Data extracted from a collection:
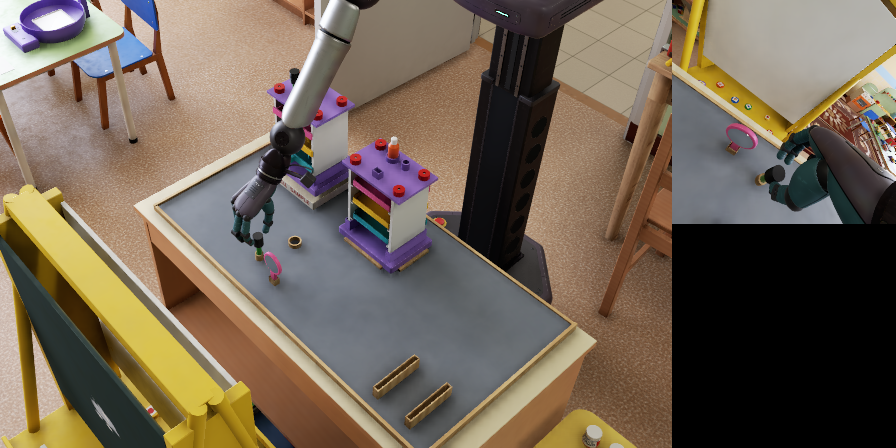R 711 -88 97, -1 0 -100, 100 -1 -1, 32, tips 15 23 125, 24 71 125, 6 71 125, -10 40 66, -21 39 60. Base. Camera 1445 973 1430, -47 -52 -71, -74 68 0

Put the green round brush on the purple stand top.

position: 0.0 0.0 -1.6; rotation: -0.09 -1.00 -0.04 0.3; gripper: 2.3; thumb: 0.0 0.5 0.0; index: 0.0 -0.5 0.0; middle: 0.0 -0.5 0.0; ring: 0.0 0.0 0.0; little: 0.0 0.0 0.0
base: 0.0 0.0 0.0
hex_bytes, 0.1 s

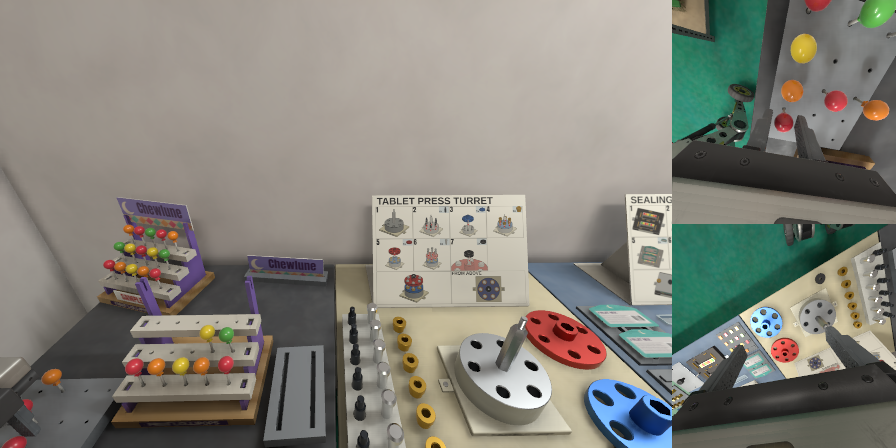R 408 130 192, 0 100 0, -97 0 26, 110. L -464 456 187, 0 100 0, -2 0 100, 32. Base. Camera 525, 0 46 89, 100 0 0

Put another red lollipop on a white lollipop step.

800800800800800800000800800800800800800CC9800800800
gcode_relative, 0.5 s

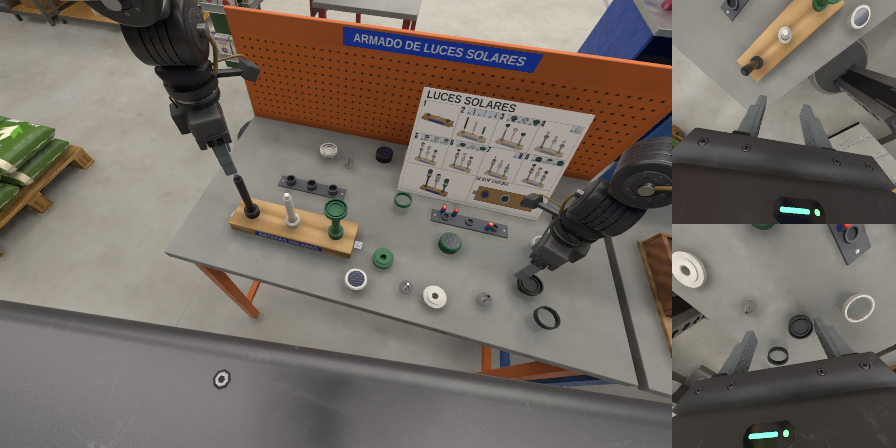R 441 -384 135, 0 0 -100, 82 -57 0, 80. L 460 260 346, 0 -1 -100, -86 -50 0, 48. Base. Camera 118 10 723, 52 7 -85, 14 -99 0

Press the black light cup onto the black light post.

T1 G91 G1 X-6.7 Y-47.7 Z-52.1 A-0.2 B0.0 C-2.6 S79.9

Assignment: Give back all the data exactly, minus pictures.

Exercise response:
R 711 -88 97, -1 0 -100, 100 -1 -1, 32, tips 15 23 125, 24 71 125, 6 71 125, -10 40 66, -21 39 60. Base. Camera 1445 973 1430, -47 -52 -71, -74 68 0

Put the green round brush on the purple stand top.

position: 0.0 0.0 -1.6; rotation: -0.09 -1.00 -0.04 0.3; gripper: 2.3; thumb: 0.0 0.5 0.0; index: 0.0 -0.5 0.0; middle: 0.0 -0.5 0.0; ring: 0.0 0.0 0.0; little: 0.0 0.0 0.0
base: 0.0 0.0 0.0
hex_bytes, 0.1 s

R 408 130 192, 0 100 0, -97 0 26, 110. L -464 456 187, 0 100 0, -2 0 100, 32. Base. Camera 525, 0 46 89, 100 0 0

Put another red lollipop on a white lollipop step.

800800800800800800000800800800800800800CC9800800800
gcode_relative, 0.5 s

R 441 -384 135, 0 0 -100, 82 -57 0, 80. L 460 260 346, 0 -1 -100, -86 -50 0, 48. Base. Camera 118 10 723, 52 7 -85, 14 -99 0

Press the black light cup onto the black light post.

T1 G91 G1 X-6.7 Y-47.7 Z-52.1 A-0.2 B0.0 C-2.6 S79.9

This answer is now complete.